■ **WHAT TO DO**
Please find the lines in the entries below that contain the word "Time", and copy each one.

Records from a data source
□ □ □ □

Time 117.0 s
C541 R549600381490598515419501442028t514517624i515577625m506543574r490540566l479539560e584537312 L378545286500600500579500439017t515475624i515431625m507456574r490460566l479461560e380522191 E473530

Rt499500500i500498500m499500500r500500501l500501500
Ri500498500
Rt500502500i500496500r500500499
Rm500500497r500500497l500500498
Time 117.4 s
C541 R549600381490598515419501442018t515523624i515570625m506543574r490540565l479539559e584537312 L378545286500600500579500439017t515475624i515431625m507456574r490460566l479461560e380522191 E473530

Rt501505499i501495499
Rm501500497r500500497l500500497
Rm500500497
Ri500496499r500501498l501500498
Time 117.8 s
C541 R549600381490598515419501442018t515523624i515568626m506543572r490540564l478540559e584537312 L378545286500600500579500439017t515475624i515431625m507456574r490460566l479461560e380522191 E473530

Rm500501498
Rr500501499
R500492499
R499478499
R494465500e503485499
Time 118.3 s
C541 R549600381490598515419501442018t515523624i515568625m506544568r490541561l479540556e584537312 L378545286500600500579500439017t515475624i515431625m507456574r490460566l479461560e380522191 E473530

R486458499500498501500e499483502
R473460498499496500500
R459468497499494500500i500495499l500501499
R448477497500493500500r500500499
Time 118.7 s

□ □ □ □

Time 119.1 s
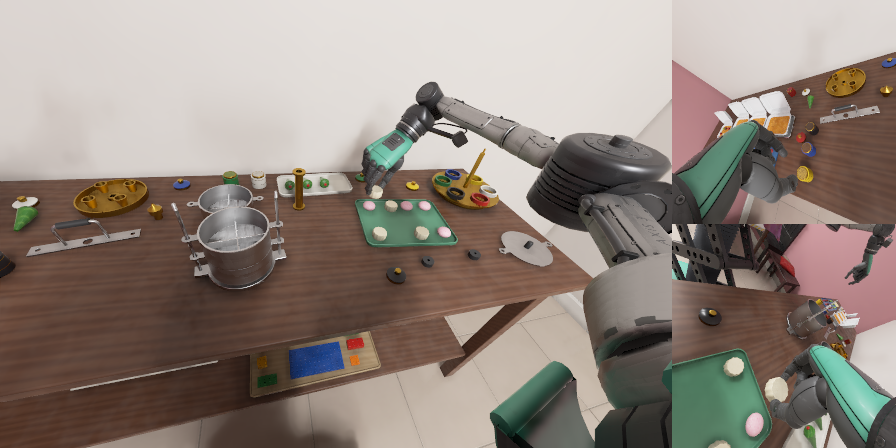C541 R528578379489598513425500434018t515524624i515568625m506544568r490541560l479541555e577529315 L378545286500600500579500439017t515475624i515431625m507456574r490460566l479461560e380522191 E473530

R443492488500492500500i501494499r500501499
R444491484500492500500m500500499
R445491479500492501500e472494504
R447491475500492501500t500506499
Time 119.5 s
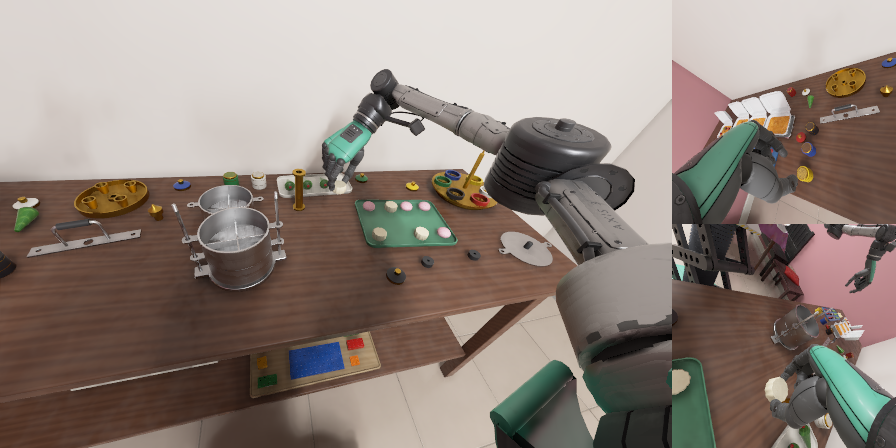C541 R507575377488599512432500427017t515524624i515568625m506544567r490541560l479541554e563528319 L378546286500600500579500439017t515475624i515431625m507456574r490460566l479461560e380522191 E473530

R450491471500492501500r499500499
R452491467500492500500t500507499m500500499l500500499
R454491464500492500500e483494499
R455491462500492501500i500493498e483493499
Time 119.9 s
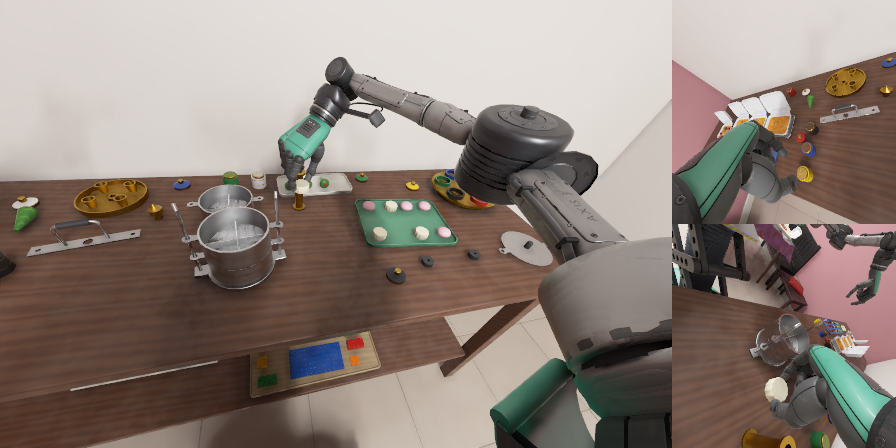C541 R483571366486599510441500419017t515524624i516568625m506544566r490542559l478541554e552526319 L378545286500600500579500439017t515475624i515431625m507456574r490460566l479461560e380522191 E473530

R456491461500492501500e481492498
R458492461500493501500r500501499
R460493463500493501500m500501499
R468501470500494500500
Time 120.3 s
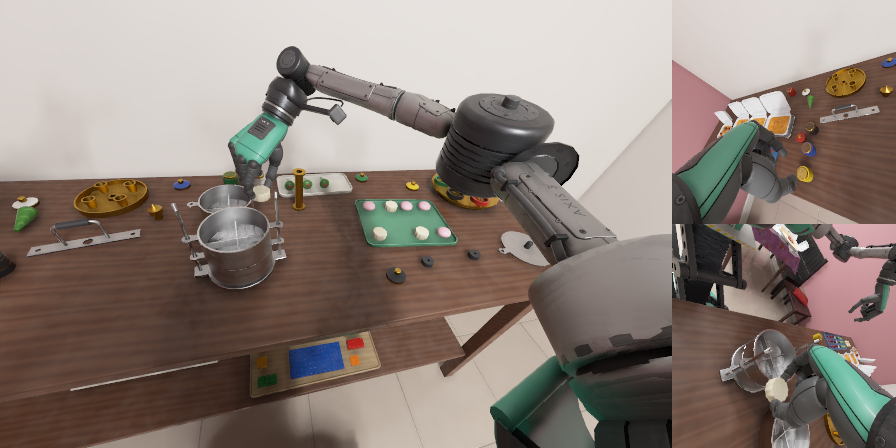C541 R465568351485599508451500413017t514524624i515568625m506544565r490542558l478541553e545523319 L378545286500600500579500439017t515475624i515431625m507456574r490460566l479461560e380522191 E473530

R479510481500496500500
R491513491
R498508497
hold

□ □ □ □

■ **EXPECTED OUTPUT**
Time 117.0 s
Time 117.4 s
Time 117.8 s
Time 118.3 s
Time 118.7 s
Time 119.1 s
Time 119.5 s
Time 119.9 s
Time 120.3 s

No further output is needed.